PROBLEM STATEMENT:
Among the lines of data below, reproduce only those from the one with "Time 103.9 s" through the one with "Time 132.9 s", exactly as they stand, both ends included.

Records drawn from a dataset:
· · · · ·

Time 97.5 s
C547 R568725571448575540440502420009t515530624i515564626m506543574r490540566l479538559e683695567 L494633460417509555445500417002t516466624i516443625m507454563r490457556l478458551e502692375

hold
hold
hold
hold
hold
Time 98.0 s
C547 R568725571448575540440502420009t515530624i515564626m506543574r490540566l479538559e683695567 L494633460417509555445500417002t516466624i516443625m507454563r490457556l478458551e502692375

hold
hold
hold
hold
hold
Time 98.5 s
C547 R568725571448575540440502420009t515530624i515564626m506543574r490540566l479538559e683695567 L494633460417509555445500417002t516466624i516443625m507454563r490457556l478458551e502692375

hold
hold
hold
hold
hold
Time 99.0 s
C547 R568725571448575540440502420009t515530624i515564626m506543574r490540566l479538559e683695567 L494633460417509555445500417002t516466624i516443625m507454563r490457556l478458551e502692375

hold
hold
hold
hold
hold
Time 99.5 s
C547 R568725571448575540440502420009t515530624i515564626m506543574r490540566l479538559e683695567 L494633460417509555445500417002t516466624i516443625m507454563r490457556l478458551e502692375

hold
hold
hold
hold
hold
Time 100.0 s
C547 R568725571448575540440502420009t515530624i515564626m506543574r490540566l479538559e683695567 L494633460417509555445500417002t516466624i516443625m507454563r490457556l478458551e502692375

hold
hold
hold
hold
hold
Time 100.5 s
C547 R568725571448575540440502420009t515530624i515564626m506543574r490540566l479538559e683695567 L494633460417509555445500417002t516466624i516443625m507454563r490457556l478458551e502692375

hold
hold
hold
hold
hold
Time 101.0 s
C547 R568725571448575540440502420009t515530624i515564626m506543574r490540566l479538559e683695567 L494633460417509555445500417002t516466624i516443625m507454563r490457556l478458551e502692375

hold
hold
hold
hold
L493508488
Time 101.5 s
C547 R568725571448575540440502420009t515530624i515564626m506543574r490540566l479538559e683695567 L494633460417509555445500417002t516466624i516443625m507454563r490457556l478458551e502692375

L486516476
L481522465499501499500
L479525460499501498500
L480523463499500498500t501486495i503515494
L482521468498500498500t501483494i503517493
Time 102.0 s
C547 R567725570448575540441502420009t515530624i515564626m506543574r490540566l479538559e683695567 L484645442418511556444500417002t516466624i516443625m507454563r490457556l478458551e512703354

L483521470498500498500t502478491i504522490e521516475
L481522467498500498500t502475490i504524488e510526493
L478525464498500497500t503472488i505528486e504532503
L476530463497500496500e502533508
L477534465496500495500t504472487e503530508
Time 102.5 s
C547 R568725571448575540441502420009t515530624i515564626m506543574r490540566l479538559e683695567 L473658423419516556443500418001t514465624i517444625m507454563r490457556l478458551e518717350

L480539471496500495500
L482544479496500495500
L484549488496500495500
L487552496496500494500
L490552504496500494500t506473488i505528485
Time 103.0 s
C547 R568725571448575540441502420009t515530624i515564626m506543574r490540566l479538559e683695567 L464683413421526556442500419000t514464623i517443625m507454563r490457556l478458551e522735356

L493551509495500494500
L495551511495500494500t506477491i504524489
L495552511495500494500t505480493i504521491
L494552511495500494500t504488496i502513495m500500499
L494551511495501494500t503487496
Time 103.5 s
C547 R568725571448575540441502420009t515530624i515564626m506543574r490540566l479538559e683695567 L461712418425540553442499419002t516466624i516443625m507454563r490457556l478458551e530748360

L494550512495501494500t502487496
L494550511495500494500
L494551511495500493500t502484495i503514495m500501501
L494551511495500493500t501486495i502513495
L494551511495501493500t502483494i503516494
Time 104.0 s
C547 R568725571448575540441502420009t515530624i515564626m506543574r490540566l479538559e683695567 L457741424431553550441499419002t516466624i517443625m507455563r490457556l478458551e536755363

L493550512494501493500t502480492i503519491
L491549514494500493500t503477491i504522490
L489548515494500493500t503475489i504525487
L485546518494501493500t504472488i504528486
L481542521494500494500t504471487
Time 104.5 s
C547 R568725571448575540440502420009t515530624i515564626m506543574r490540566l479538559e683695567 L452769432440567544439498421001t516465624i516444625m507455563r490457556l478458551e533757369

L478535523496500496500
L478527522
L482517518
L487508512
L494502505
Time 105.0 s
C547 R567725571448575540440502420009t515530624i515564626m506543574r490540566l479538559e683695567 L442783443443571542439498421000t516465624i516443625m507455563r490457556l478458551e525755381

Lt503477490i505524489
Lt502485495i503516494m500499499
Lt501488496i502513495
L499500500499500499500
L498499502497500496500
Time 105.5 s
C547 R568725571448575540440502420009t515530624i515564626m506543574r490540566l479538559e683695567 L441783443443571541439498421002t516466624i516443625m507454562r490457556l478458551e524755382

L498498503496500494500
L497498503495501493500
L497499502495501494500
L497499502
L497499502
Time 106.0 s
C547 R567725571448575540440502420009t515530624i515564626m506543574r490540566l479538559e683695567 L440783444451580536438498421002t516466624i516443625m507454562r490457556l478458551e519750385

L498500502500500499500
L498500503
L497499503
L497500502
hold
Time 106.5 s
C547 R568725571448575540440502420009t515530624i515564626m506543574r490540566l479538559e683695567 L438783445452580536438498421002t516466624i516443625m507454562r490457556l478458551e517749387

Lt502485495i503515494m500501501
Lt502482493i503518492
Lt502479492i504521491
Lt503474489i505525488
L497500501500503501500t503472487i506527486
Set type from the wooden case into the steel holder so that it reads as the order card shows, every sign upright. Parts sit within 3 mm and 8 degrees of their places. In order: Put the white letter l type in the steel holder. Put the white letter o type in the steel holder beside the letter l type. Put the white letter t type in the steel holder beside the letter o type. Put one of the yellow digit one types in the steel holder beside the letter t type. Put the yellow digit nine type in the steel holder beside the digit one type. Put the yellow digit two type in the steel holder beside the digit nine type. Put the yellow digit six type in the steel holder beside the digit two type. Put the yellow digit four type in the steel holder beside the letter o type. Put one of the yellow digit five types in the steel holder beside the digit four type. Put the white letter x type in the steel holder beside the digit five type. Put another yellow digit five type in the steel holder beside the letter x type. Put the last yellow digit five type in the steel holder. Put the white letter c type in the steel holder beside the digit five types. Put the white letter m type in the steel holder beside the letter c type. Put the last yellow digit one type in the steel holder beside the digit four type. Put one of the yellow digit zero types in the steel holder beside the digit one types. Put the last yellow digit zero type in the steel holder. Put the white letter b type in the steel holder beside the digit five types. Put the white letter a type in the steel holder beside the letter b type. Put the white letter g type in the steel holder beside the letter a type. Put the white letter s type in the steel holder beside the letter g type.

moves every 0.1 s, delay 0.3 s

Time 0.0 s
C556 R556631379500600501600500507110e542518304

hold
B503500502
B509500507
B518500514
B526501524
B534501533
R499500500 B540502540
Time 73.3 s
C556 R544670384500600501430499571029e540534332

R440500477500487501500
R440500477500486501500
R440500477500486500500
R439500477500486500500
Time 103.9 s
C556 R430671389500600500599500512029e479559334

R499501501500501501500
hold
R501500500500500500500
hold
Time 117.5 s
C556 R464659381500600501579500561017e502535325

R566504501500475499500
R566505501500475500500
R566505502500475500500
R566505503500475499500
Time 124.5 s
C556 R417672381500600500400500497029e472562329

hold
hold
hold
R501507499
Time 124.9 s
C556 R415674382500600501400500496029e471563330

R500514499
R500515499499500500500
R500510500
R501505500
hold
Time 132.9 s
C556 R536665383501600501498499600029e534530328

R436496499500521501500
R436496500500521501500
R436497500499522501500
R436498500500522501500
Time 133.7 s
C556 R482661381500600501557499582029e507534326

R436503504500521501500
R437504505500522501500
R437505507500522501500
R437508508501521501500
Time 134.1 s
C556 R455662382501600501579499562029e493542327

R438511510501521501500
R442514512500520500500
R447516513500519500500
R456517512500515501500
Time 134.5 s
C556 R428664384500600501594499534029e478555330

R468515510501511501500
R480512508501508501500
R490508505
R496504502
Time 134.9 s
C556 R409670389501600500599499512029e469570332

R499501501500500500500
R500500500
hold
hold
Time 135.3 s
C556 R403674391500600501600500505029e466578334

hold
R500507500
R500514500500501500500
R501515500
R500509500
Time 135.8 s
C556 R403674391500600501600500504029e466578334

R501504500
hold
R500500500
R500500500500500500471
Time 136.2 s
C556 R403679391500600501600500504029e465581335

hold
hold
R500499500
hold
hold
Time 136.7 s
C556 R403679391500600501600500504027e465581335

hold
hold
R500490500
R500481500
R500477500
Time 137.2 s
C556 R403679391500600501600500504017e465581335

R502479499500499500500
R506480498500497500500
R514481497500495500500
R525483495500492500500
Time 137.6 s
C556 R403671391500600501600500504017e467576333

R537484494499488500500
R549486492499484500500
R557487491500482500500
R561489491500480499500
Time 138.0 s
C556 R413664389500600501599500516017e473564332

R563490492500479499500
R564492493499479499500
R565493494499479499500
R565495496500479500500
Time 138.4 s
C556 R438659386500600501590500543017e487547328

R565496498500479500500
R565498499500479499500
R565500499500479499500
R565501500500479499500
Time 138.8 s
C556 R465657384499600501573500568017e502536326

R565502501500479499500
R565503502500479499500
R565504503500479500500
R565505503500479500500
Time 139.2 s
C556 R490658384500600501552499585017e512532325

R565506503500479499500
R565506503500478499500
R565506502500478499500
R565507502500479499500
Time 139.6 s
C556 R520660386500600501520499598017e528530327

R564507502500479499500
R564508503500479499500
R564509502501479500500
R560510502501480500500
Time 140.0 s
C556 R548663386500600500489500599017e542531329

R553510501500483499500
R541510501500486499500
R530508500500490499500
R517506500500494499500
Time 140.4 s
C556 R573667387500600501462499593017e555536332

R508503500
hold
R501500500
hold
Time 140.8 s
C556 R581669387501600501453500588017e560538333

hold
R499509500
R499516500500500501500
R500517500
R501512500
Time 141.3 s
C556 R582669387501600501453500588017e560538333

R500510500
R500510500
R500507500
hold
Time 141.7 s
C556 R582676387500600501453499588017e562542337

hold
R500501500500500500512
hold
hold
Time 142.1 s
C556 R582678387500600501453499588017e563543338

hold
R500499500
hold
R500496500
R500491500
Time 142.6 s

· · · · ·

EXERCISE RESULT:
Time 103.9 s
C556 R430671389500600500599500512029e479559334

R499501501500501501500
hold
R501500500500500500500
hold
Time 117.5 s
C556 R464659381500600501579500561017e502535325

R566504501500475499500
R566505501500475500500
R566505502500475500500
R566505503500475499500
Time 124.5 s
C556 R417672381500600500400500497029e472562329

hold
hold
hold
R501507499
Time 124.9 s
C556 R415674382500600501400500496029e471563330

R500514499
R500515499499500500500
R500510500
R501505500
hold
Time 132.9 s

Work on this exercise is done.